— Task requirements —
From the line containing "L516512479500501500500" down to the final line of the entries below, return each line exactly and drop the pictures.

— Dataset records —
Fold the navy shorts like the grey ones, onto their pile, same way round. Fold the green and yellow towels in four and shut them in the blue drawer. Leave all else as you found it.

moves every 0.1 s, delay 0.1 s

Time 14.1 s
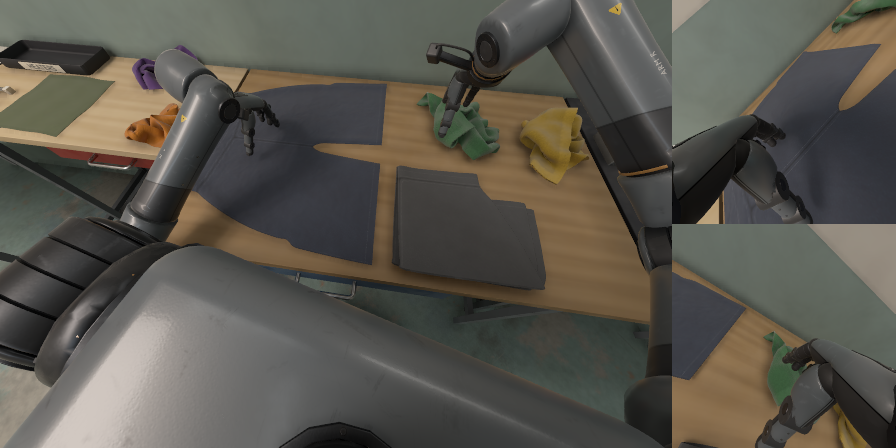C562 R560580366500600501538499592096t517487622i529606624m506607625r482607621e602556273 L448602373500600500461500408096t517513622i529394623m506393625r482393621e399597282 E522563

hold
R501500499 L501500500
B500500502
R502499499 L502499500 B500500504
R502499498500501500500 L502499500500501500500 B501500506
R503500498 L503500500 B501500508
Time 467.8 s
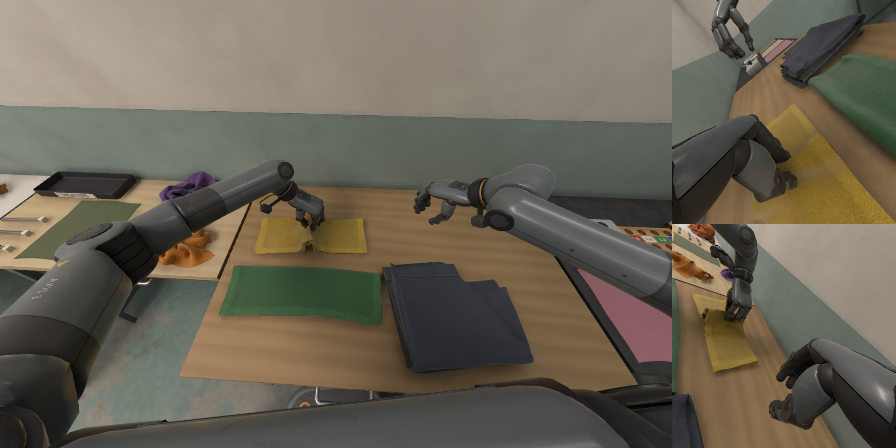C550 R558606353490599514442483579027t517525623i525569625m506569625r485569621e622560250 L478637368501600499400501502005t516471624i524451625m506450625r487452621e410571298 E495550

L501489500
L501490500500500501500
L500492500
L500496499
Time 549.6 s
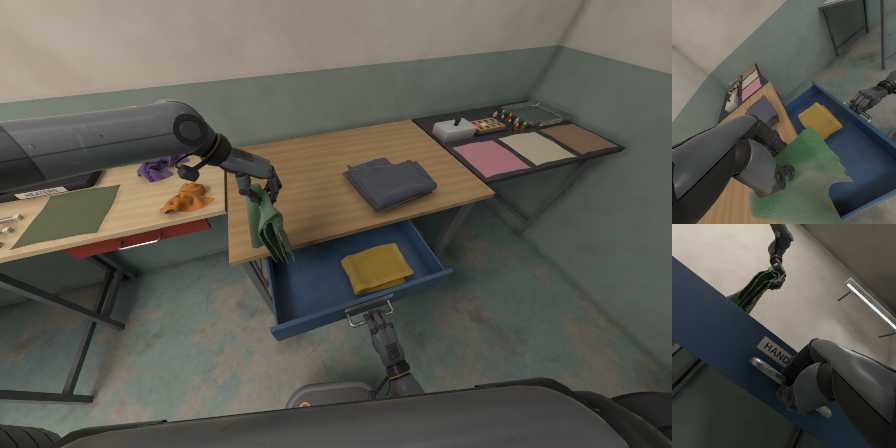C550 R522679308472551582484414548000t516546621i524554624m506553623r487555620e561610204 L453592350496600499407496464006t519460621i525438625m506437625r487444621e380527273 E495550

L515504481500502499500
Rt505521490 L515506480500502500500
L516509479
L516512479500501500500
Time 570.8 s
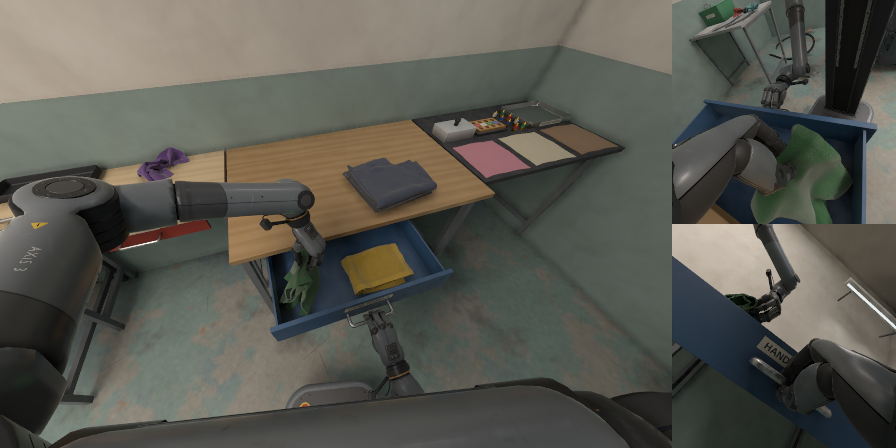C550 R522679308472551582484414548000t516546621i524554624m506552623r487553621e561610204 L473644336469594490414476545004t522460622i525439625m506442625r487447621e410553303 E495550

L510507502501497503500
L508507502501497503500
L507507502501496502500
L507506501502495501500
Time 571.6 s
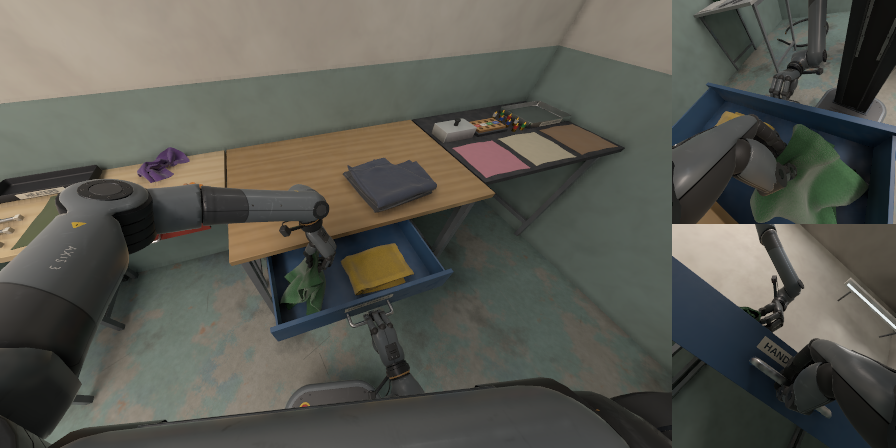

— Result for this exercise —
L516512479500501500500
Time 570.8 s
C550 R522679308472551582484414548000t516546621i524554624m506552623r487553621e561610204 L473644336469594490414476545004t522460622i525439625m506442625r487447621e410553303 E495550

L510507502501497503500
L508507502501497503500
L507507502501496502500
L507506501502495501500
Time 571.6 s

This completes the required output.